The bare-bones YouWeCan website doesn't give much information besides listing the people who will manage the effort for the cricketer. An easily missed line at the bottom of one of the web pages, however, does invite start-ups to send their profiles and proposals, promising them that "Yuvraj Singh is with you with all he has - brand, marketing strength, technology team and financial consulting. Yuvraj will endorse your business idea and give you the kick-start you need."
Known more as an irrepressible partygoer with a bevy of celebrity candies on his arm, Singh is honest enough to admit that he is not much of a businessman. Unlike many of his compatriots in the Indian team, he hasn't even invested in restaurants that feed off their names, among them Sachin Tendulkar, Zaheer Khan and even S Sreesanth, "You don't have to believe I will be a good entrepreneur but you have to believe I can help a lot of people who need the support," was his candid response in an interview he gave to CNBC-TV18 soon after announcing his new interest in e-commerce.
He will rely on his good friends to operationalise the initiative.
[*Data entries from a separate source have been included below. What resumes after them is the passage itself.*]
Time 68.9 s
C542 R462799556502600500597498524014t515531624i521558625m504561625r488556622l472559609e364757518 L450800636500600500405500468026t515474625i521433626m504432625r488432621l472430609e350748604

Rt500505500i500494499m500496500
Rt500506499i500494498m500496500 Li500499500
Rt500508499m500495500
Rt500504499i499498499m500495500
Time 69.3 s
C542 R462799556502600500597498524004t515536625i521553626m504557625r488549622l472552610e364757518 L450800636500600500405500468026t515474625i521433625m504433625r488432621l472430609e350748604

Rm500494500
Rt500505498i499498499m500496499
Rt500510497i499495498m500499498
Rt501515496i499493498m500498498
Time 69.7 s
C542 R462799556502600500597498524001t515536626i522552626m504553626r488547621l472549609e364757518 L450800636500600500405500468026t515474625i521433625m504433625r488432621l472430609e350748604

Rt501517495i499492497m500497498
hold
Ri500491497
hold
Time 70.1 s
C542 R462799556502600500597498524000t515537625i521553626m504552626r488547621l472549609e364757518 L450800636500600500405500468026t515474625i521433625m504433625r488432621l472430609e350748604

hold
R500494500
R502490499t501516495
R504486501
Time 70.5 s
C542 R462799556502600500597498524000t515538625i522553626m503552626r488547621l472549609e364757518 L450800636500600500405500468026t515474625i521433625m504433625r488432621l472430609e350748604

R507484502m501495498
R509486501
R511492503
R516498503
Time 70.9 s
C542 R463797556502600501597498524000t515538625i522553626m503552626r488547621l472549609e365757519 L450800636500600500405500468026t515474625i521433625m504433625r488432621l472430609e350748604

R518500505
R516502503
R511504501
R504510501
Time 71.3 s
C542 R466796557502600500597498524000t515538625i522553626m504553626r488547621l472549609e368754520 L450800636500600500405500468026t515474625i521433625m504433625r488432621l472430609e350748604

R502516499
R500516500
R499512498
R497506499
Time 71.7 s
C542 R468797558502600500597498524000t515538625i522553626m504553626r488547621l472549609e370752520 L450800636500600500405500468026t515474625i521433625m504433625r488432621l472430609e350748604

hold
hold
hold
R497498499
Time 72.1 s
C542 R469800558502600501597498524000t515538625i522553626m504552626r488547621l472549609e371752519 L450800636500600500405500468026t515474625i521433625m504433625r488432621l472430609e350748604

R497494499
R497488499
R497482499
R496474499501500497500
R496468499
The e-commerce investment idea will be led by Nishant Singhal, the Punjab cricketer's business advisor for the past half decade. Singhal, a chartered accountant, was earlier with PricewaterhouseCoopers. He has similarly fallen on the support of another ally of long standing, Nishant Jeet Arora, a former mediaperson, for the work at the Yuvraj Singh Centre of Excellence, which, in the words of Singh himself, has been set up "to create a world where young cricketers are given a stage to learn and grow - with the guidance of experts, modern methods, best training practices and world class facilities". The centre runs cricket camps in Gwalior, Bilaspur, Noida, Gurgaon and Dwarka, with individual sponsors putting in around Rs 50,000 per year to adopt each underprivileged talent.
It is ironic that in the same week that Singh decided to hold the hands of beginners dreaming of financial success, his father, former cricketer and Punjabi actor Yograj Singh, should have called upon destiny to render the captain of the Indian one-day team, M S Dhoni, penniless. Singh quickly stepped in to soothe ruffled feathers, as he had just days before the World Cup in Australia began when his father had ranted similarly. The elder Singh's frustrations were triggered by the exclusion of his son from the Indian cricket team. Once an indispensable Boy in Blue - which Indian fan will ever forget the six sixes he hit off Stuart Broad in the 2007 T20 World Cup match in Durban, South Africa? - Singh, paternal hopes notwithstanding, isn't the performer he used to be. That, though, hasn't stopped teams in the Indian Premier League from snapping him up for ridiculous sums. Last year, Royal Challengers Bangalore paid him Rs 14 crore. In return Singh only managed a middling on-field dividend for the franchise. This year, the Delhi Daredevils broke the IPL auction record, splashing out Rs 16 crore for him. Now that, as an earlier Business Standard report pointed out, is more than the worth of 1,079 companies listed on the Bombay Stock Exchange. Perhaps, Singh then does deserve his place up there with Tata and Premji!